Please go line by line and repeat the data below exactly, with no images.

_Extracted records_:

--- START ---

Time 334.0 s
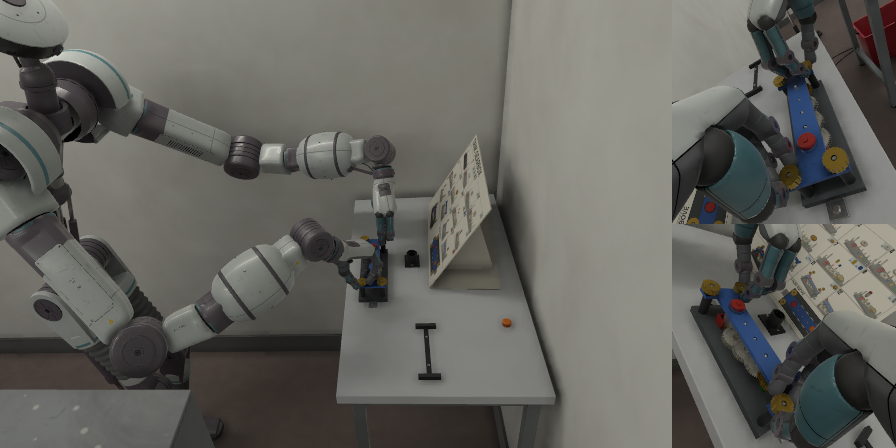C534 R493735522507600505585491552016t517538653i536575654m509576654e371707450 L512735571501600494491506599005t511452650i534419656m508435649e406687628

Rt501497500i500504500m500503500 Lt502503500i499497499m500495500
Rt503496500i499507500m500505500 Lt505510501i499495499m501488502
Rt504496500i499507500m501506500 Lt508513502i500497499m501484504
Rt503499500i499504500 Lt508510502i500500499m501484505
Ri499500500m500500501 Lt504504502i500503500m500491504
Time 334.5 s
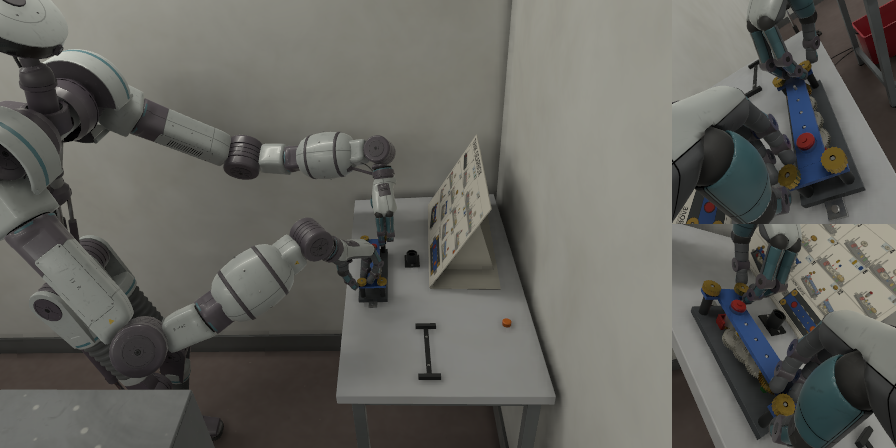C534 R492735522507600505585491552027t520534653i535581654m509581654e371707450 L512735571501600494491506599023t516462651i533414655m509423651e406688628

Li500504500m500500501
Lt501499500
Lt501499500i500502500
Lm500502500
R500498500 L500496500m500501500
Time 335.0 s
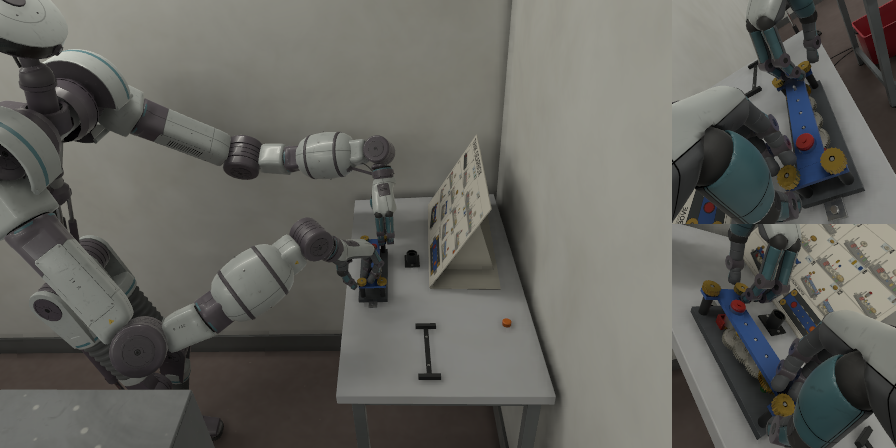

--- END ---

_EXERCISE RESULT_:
Time 334.0 s
C534 R493735522507600505585491552016t517538653i536575654m509576654e371707450 L512735571501600494491506599005t511452650i534419656m508435649e406687628

Rt501497500i500504500m500503500 Lt502503500i499497499m500495500
Rt503496500i499507500m500505500 Lt505510501i499495499m501488502
Rt504496500i499507500m501506500 Lt508513502i500497499m501484504
Rt503499500i499504500 Lt508510502i500500499m501484505
Ri499500500m500500501 Lt504504502i500503500m500491504
Time 334.5 s
C534 R492735522507600505585491552027t520534653i535581654m509581654e371707450 L512735571501600494491506599023t516462651i533414655m509423651e406688628

Li500504500m500500501
Lt501499500
Lt501499500i500502500
Lm500502500
R500498500 L500496500m500501500
Time 335.0 s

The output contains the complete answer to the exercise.